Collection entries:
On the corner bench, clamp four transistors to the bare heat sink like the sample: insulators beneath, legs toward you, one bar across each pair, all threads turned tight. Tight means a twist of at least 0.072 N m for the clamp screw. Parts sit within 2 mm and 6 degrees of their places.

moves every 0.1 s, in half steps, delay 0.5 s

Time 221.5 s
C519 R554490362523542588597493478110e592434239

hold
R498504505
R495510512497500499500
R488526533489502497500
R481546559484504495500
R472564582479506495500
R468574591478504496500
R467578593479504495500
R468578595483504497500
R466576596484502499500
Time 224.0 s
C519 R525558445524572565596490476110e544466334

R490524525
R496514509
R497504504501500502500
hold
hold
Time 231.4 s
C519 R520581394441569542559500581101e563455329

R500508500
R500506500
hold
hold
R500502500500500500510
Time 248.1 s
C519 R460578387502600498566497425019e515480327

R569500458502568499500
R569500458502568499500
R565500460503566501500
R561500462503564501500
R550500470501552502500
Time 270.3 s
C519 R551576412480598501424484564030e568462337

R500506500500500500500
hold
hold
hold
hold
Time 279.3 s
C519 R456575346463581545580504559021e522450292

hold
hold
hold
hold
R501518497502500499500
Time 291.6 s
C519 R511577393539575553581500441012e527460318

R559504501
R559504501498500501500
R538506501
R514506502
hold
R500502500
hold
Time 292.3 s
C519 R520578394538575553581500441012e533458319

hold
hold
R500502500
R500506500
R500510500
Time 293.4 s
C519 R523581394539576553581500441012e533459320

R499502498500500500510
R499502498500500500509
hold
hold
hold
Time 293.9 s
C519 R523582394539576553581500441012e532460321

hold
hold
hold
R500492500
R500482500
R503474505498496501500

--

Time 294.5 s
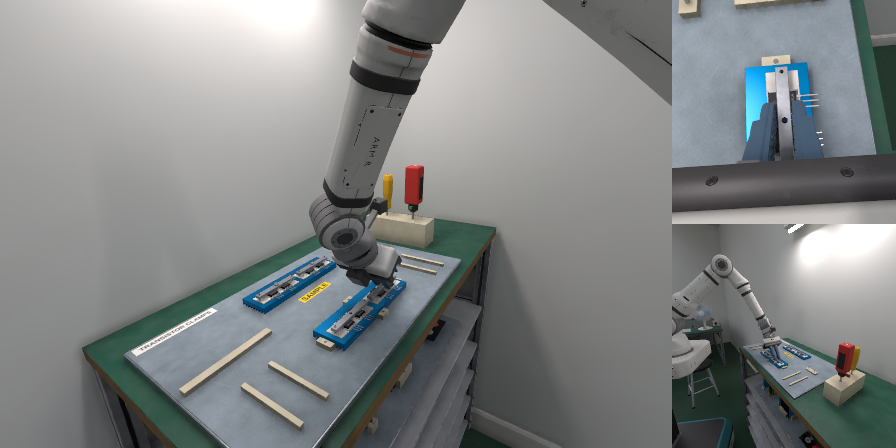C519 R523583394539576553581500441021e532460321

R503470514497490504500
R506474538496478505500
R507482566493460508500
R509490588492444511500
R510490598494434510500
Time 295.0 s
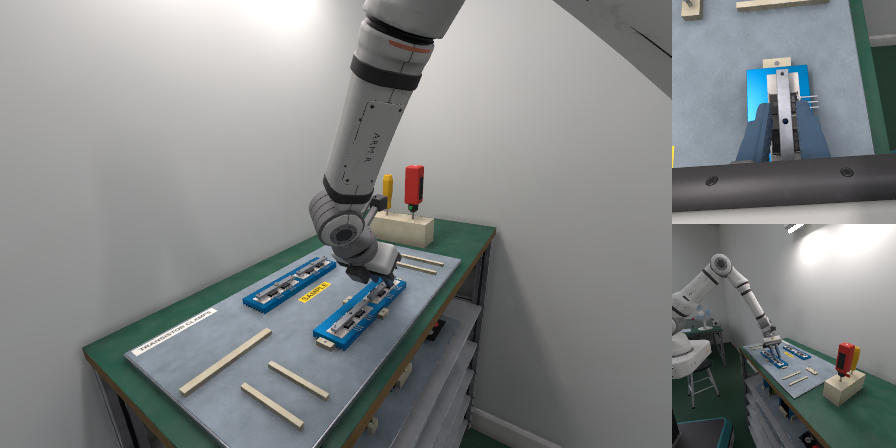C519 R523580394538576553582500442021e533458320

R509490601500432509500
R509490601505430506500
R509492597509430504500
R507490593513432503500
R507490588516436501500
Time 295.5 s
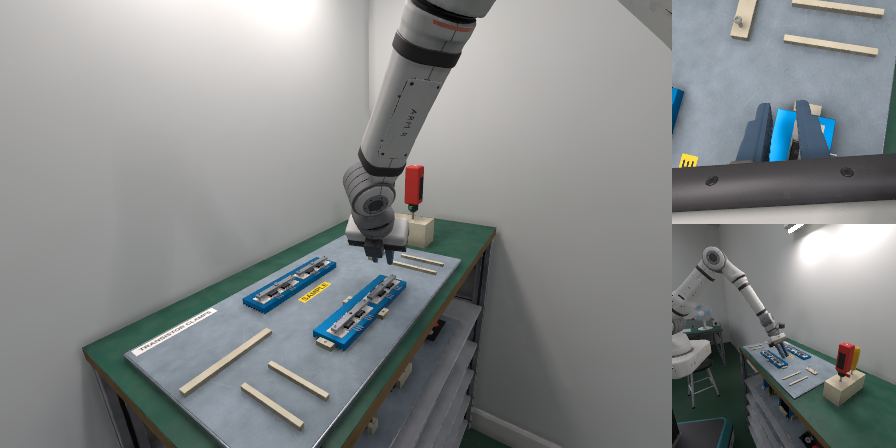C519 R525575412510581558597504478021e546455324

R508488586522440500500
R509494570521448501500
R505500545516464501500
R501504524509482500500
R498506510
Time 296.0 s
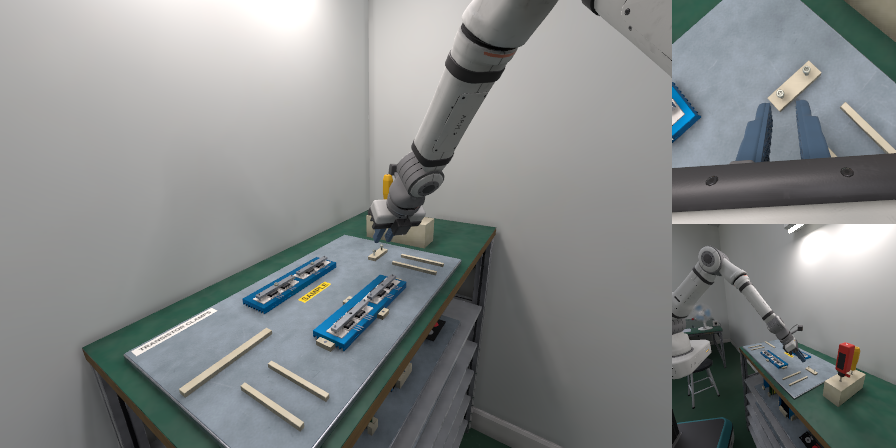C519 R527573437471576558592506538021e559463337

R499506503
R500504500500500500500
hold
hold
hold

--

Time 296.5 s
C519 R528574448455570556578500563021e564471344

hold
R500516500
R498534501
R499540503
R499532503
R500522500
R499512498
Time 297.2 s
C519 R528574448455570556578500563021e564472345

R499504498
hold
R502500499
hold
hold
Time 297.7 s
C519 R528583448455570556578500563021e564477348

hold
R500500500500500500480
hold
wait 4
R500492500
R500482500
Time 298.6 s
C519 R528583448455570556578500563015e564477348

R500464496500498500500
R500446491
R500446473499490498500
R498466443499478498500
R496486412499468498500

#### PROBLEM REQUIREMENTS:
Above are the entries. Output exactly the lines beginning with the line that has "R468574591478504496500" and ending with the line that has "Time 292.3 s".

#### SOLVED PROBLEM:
R468574591478504496500
R467578593479504495500
R468578595483504497500
R466576596484502499500
Time 224.0 s
C519 R525558445524572565596490476110e544466334

R490524525
R496514509
R497504504501500502500
hold
hold
Time 231.4 s
C519 R520581394441569542559500581101e563455329

R500508500
R500506500
hold
hold
R500502500500500500510
Time 248.1 s
C519 R460578387502600498566497425019e515480327

R569500458502568499500
R569500458502568499500
R565500460503566501500
R561500462503564501500
R550500470501552502500
Time 270.3 s
C519 R551576412480598501424484564030e568462337

R500506500500500500500
hold
hold
hold
hold
Time 279.3 s
C519 R456575346463581545580504559021e522450292

hold
hold
hold
hold
R501518497502500499500
Time 291.6 s
C519 R511577393539575553581500441012e527460318

R559504501
R559504501498500501500
R538506501
R514506502
hold
R500502500
hold
Time 292.3 s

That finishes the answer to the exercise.